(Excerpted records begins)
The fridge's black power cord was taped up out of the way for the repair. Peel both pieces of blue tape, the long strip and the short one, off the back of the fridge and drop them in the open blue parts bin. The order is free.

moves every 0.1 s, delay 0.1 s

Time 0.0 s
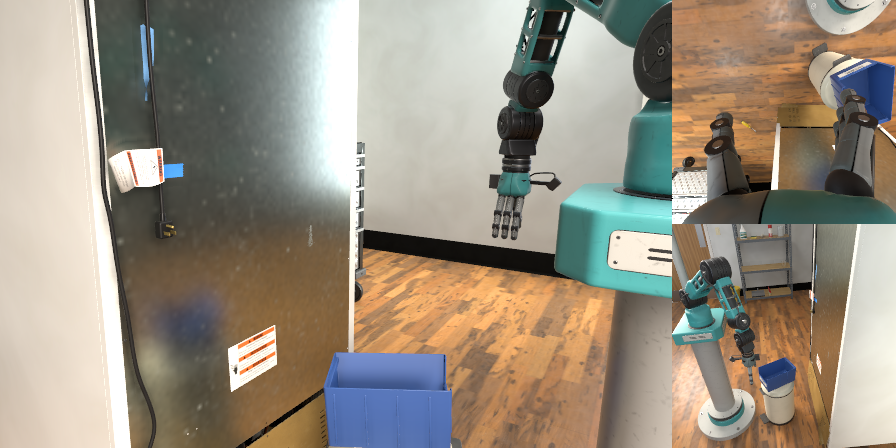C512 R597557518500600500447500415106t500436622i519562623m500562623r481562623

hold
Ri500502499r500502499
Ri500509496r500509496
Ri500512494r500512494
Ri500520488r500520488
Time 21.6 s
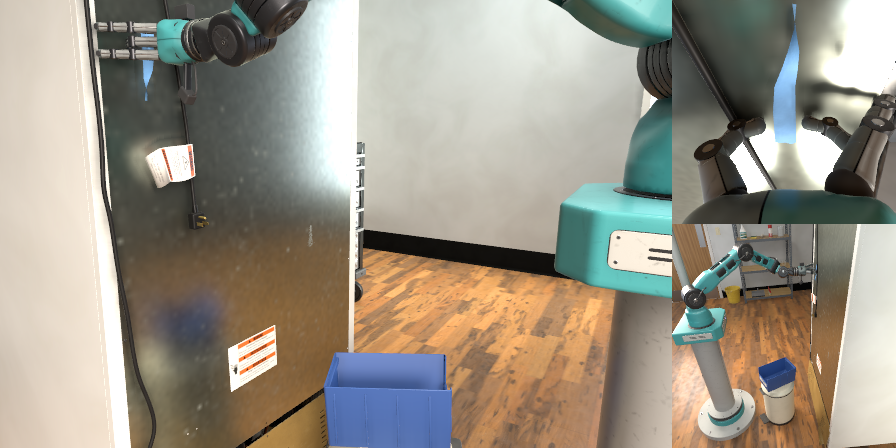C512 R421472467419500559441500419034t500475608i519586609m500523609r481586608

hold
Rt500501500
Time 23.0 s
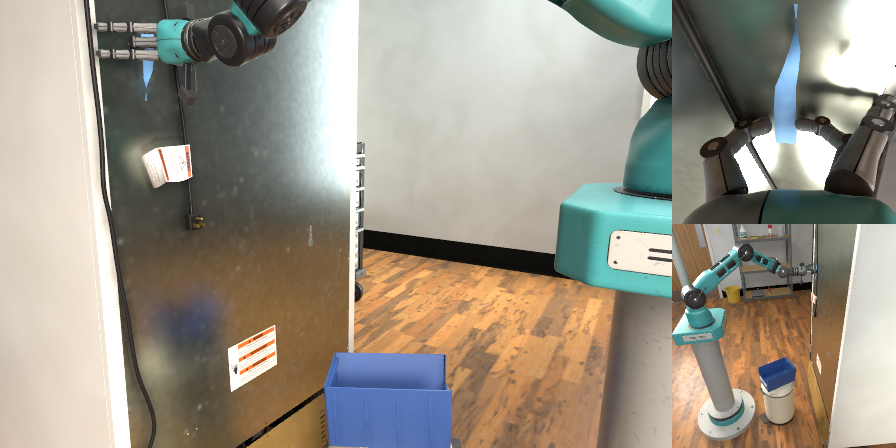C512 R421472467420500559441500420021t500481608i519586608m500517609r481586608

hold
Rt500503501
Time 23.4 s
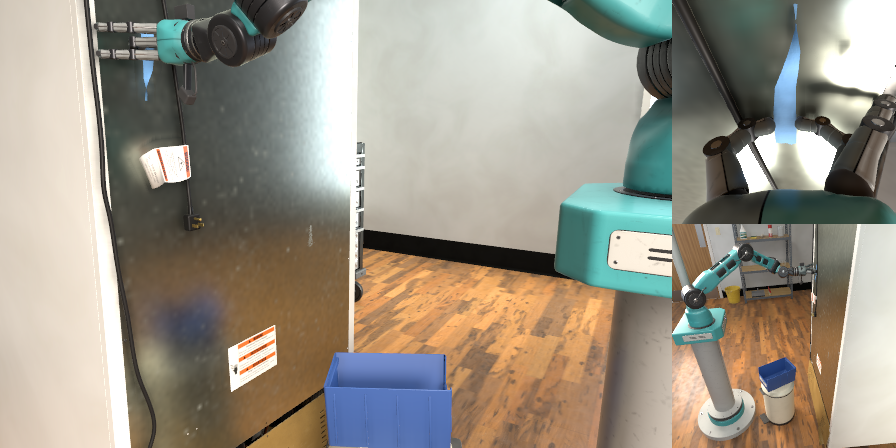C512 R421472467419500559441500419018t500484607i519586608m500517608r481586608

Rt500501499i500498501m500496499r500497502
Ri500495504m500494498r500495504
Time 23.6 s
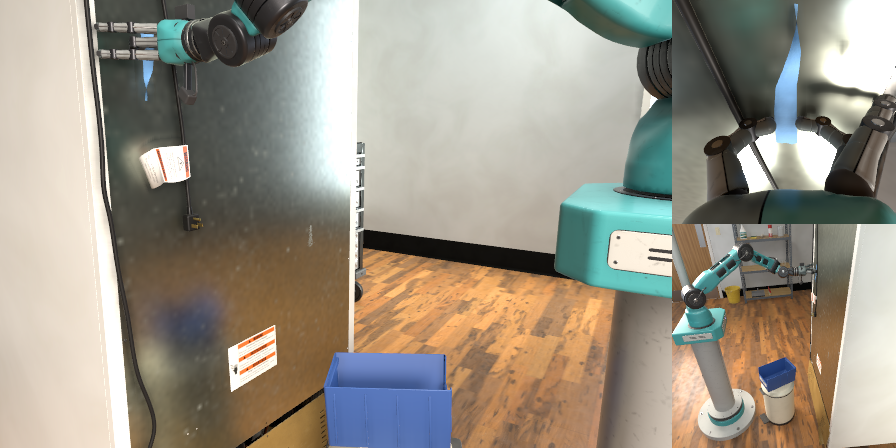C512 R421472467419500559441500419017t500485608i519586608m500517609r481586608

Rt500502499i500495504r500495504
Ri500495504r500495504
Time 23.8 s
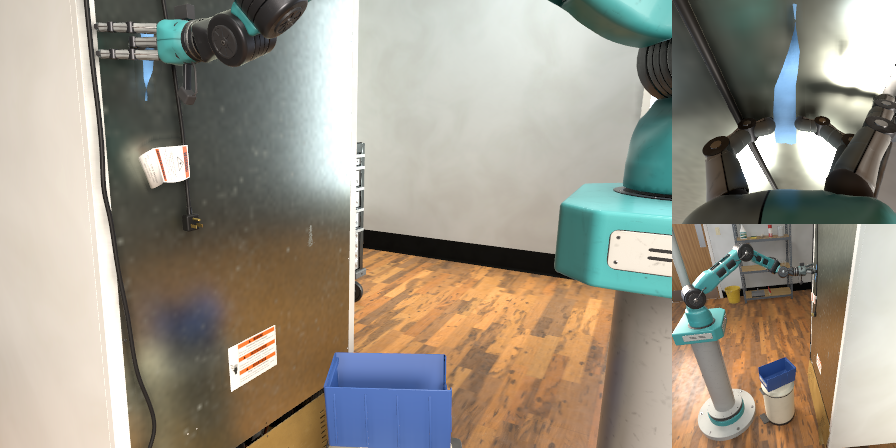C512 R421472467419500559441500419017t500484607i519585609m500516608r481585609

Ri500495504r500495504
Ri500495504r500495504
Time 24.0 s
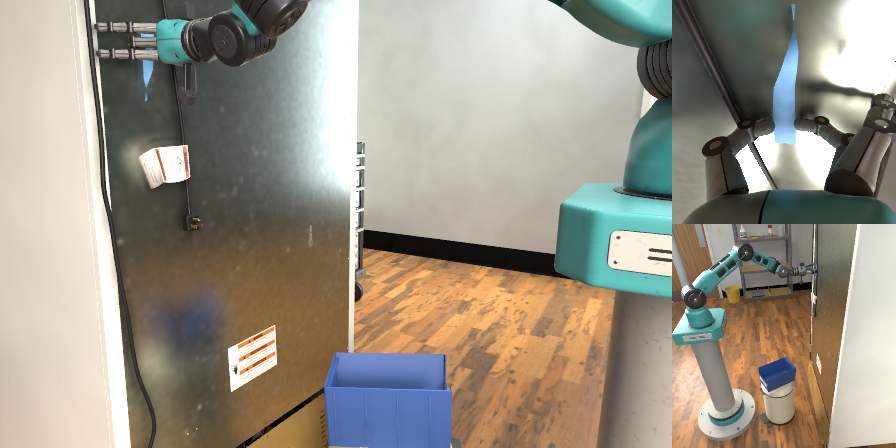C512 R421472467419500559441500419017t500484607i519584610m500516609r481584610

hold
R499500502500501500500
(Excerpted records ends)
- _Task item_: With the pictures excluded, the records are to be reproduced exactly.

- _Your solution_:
The fridge's black power cord was taped up out of the way for the repair. Peel both pieces of blue tape, the long strip and the short one, off the back of the fridge and drop them in the open blue parts bin. The order is free.

moves every 0.1 s, delay 0.1 s

Time 0.0 s
C512 R597557518500600500447500415106t500436622i519562623m500562623r481562623

hold
Ri500502499r500502499
Ri500509496r500509496
Ri500512494r500512494
Ri500520488r500520488
Time 21.6 s
C512 R421472467419500559441500419034t500475608i519586609m500523609r481586608

hold
Rt500501500
Time 23.0 s
C512 R421472467420500559441500420021t500481608i519586608m500517609r481586608

hold
Rt500503501
Time 23.4 s
C512 R421472467419500559441500419018t500484607i519586608m500517608r481586608

Rt500501499i500498501m500496499r500497502
Ri500495504m500494498r500495504
Time 23.6 s
C512 R421472467419500559441500419017t500485608i519586608m500517609r481586608

Rt500502499i500495504r500495504
Ri500495504r500495504
Time 23.8 s
C512 R421472467419500559441500419017t500484607i519585609m500516608r481585609

Ri500495504r500495504
Ri500495504r500495504
Time 24.0 s
C512 R421472467419500559441500419017t500484607i519584610m500516609r481584610

hold
R499500502500501500500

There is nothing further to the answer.